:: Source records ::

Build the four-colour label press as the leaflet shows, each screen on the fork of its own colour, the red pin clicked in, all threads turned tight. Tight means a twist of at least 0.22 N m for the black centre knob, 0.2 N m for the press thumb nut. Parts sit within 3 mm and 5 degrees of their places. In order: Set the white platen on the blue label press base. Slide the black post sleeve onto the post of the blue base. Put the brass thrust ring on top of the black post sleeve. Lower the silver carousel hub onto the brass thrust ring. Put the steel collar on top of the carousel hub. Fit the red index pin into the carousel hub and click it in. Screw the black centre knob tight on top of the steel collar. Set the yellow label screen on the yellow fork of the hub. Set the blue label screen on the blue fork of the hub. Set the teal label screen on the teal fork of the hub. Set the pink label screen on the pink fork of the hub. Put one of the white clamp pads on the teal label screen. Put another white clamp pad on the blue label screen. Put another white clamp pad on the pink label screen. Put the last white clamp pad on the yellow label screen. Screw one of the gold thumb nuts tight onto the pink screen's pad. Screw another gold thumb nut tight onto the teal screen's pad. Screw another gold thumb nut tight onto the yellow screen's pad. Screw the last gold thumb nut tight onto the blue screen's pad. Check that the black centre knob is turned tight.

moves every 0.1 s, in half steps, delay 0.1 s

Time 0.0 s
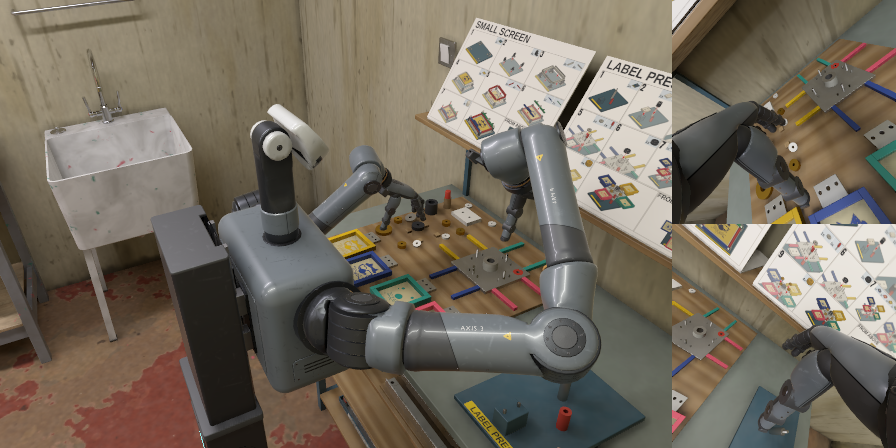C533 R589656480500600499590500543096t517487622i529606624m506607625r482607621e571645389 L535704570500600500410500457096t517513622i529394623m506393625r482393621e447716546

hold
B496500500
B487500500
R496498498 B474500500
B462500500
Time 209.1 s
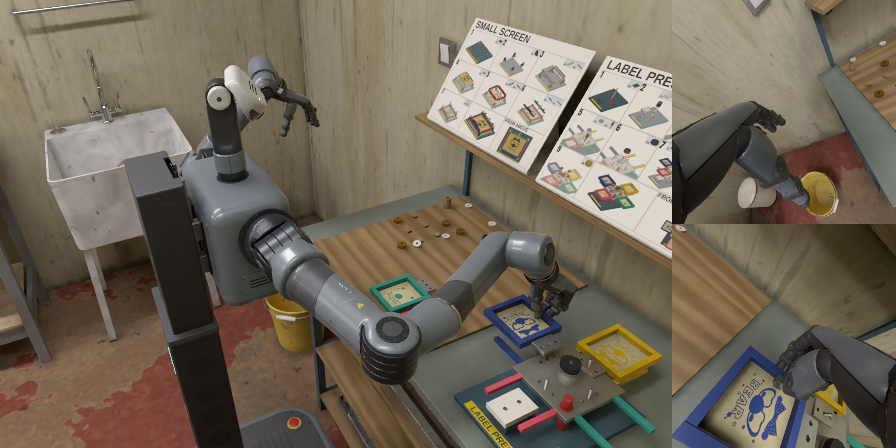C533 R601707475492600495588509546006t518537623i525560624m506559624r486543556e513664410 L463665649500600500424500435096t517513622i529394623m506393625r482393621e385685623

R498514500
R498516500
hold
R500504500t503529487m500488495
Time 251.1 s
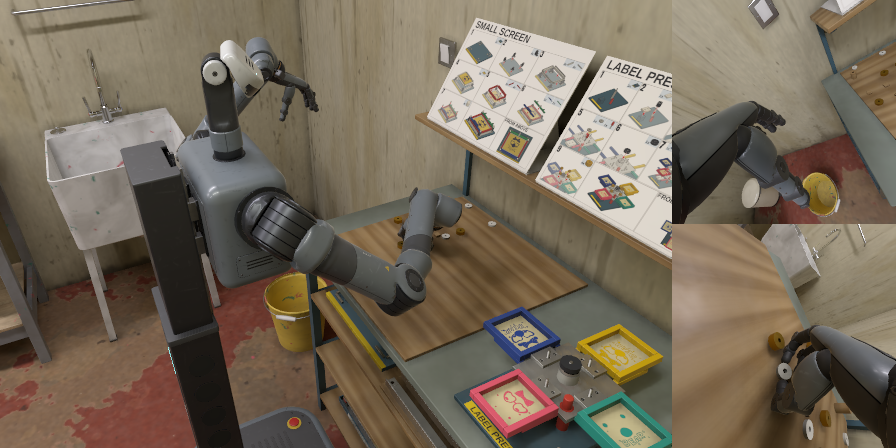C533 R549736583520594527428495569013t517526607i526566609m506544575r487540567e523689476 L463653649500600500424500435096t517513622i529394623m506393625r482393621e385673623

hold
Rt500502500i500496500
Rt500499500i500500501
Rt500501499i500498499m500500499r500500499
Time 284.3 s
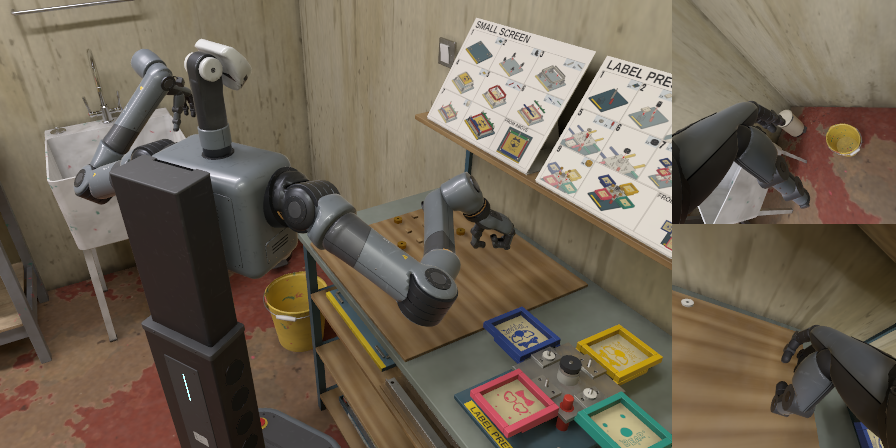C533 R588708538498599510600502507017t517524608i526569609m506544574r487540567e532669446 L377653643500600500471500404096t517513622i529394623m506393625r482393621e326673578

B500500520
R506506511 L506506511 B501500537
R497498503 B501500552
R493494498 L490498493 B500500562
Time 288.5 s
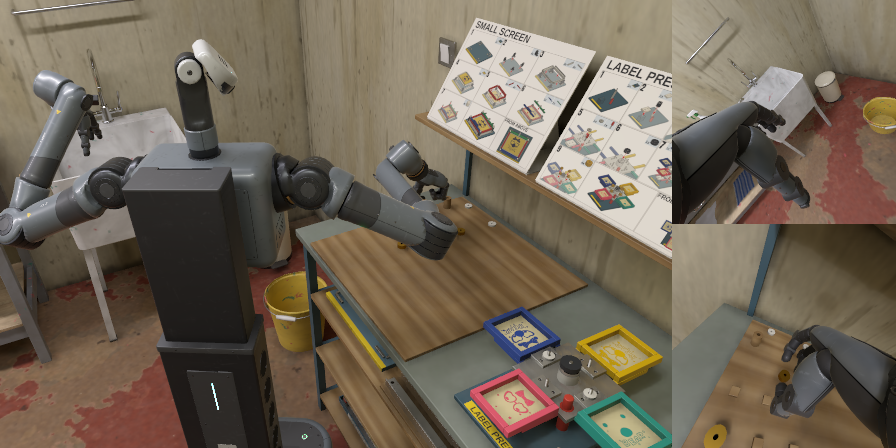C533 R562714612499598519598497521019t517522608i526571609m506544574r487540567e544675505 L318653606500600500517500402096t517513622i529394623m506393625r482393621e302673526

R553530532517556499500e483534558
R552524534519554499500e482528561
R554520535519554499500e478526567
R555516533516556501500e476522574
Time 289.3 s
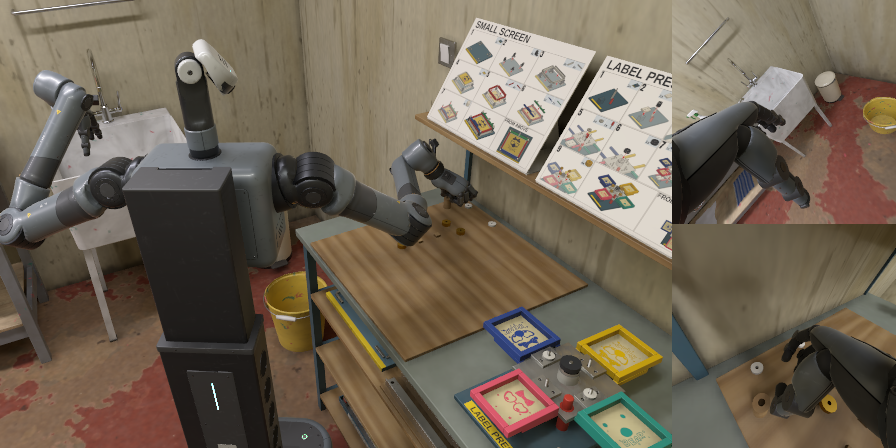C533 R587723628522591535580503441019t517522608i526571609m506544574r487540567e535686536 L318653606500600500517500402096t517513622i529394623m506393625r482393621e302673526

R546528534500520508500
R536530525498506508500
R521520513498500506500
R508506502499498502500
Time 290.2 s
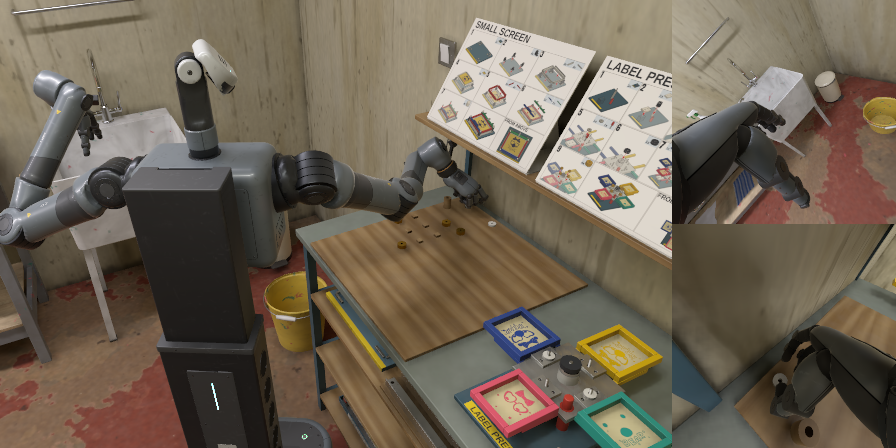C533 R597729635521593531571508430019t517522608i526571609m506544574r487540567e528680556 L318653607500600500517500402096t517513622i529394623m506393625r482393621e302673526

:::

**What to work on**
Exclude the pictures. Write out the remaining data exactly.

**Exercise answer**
Build the four-colour label press as the leaflet shows, each screen on the fork of its own colour, the red pin clicked in, all threads turned tight. Tight means a twist of at least 0.22 N m for the black centre knob, 0.2 N m for the press thumb nut. Parts sit within 3 mm and 5 degrees of their places. In order: Set the white platen on the blue label press base. Slide the black post sleeve onto the post of the blue base. Put the brass thrust ring on top of the black post sleeve. Lower the silver carousel hub onto the brass thrust ring. Put the steel collar on top of the carousel hub. Fit the red index pin into the carousel hub and click it in. Screw the black centre knob tight on top of the steel collar. Set the yellow label screen on the yellow fork of the hub. Set the blue label screen on the blue fork of the hub. Set the teal label screen on the teal fork of the hub. Set the pink label screen on the pink fork of the hub. Put one of the white clamp pads on the teal label screen. Put another white clamp pad on the blue label screen. Put another white clamp pad on the pink label screen. Put the last white clamp pad on the yellow label screen. Screw one of the gold thumb nuts tight onto the pink screen's pad. Screw another gold thumb nut tight onto the teal screen's pad. Screw another gold thumb nut tight onto the yellow screen's pad. Screw the last gold thumb nut tight onto the blue screen's pad. Check that the black centre knob is turned tight.

moves every 0.1 s, in half steps, delay 0.1 s

Time 0.0 s
C533 R589656480500600499590500543096t517487622i529606624m506607625r482607621e571645389 L535704570500600500410500457096t517513622i529394623m506393625r482393621e447716546

hold
B496500500
B487500500
R496498498 B474500500
B462500500
Time 209.1 s
C533 R601707475492600495588509546006t518537623i525560624m506559624r486543556e513664410 L463665649500600500424500435096t517513622i529394623m506393625r482393621e385685623

R498514500
R498516500
hold
R500504500t503529487m500488495
Time 251.1 s
C533 R549736583520594527428495569013t517526607i526566609m506544575r487540567e523689476 L463653649500600500424500435096t517513622i529394623m506393625r482393621e385673623

hold
Rt500502500i500496500
Rt500499500i500500501
Rt500501499i500498499m500500499r500500499
Time 284.3 s
C533 R588708538498599510600502507017t517524608i526569609m506544574r487540567e532669446 L377653643500600500471500404096t517513622i529394623m506393625r482393621e326673578

B500500520
R506506511 L506506511 B501500537
R497498503 B501500552
R493494498 L490498493 B500500562
Time 288.5 s
C533 R562714612499598519598497521019t517522608i526571609m506544574r487540567e544675505 L318653606500600500517500402096t517513622i529394623m506393625r482393621e302673526

R553530532517556499500e483534558
R552524534519554499500e482528561
R554520535519554499500e478526567
R555516533516556501500e476522574
Time 289.3 s
C533 R587723628522591535580503441019t517522608i526571609m506544574r487540567e535686536 L318653606500600500517500402096t517513622i529394623m506393625r482393621e302673526

R546528534500520508500
R536530525498506508500
R521520513498500506500
R508506502499498502500
Time 290.2 s
C533 R597729635521593531571508430019t517522608i526571609m506544574r487540567e528680556 L318653607500600500517500402096t517513622i529394623m506393625r482393621e302673526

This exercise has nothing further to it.